Prôner ce type de retour volontaire, cela peut être sympathique, pour un professeur retraité qui touche une pension, mais comme modèle économique c'est peut être un peu fort. Ceci dit c'est une théorie économique prônée, la décroissance (ce sont ceux qui s'en empare qui me posent problème) et qui nécessite discussion car le modèle de la croissance infinie, dans les conditions actuelles est mort, donc c'est un modèle, la décroissance, qui séduit et qui remet en question les modèles de développement au Nord. Voilà le type d'impasse dans laquelle on se compromet parce que la société ne permet pas, compte tenu de l'idéologie qu'elle même véhicule, de confronter les points de vue, on cherche dans les structures sociales antérieures ce qui nous échappe, sans avoir les données qui nous permettent de comprendre, mais on sent que si le modèle productiviste est mort définitivement, sous sa forme actuelle, que les modèles qui émergent sont inquiétants, presque plus inquiétant que lui.
 La production à caractère écologique  serait un des axes prôné par L'administration d'Obama, mais ce serait une source importante de baisse des salaires, c'est ce qui ressort de ces modèles avec lesquels je serais en accord.

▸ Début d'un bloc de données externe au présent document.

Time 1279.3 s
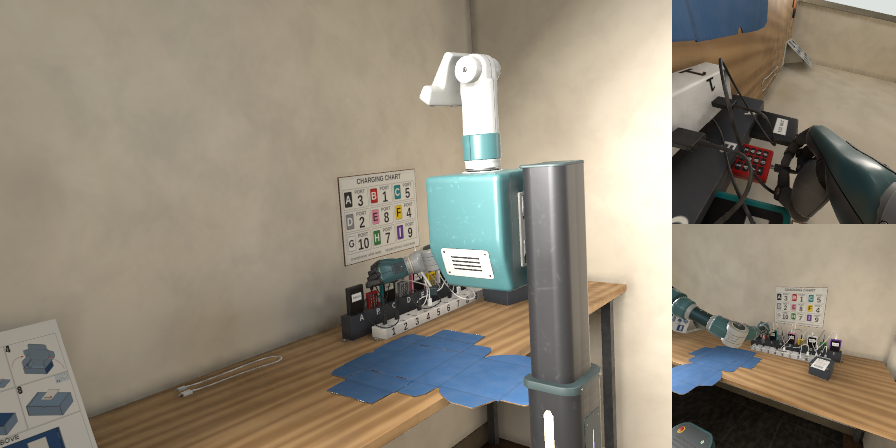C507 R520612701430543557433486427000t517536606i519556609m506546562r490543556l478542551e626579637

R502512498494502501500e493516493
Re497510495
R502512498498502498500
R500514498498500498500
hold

La maison inerte en énergie est le modèle vers lequel il faut s'orienter et il y a de grandes choses à découvrir, à inventer et à créer, dans le domaine des énergies passives. C'est le rapport avec le salaire qui met ces productions en question (au sens ou on se questionne sur les activités "vertes" et sur leur capacité à résoudre la crise)
. Autre aspect si l'opinion évolue sur ces sujets, est prête à faire des efforts, les décideurs restent en panne parce que ce qui les intéresse c'est de retrouver une rente, qu'importe le sens, pour eux de la production, c'est l'importance de la rente qui les fait agir; ce qui bloque depuis le début les évolutions possibles, dans le cadre de ce système. Dans le modèle qui vient de s'éffondrer, c'est l'importance de la rente qui est à l'origine de la faillite du modèle, puisque pour augmenter la rentabilité du capital on a sacrifié la masse salariale et la qualité de l'entreprise ...Quoiqu'on dise, on en est toujours au même point. Tout indique que les réponses ne seront pas les bonnes réponses, mais que les enjeux sont colossaux. Quoiqu'on en dise sur le fond, il n'y a pas d'issue possible dans le cadre strictement libéral, à moins de tous figer, de tous remettre à plat et de tout repenser. Le modèle qui délocalise à tour de bras, le modèle qui implique des gâchies économiques colossaux, en matière première et en travailleur, est mort aussi, il faut recentrer, respécialiser des régions entières et diversifier. Cela aussi à un coût social important, puisque ce sont les mêmes qui payeront en dernière instance, par l'impôt ou le chômage, les errements de ceux qui décident.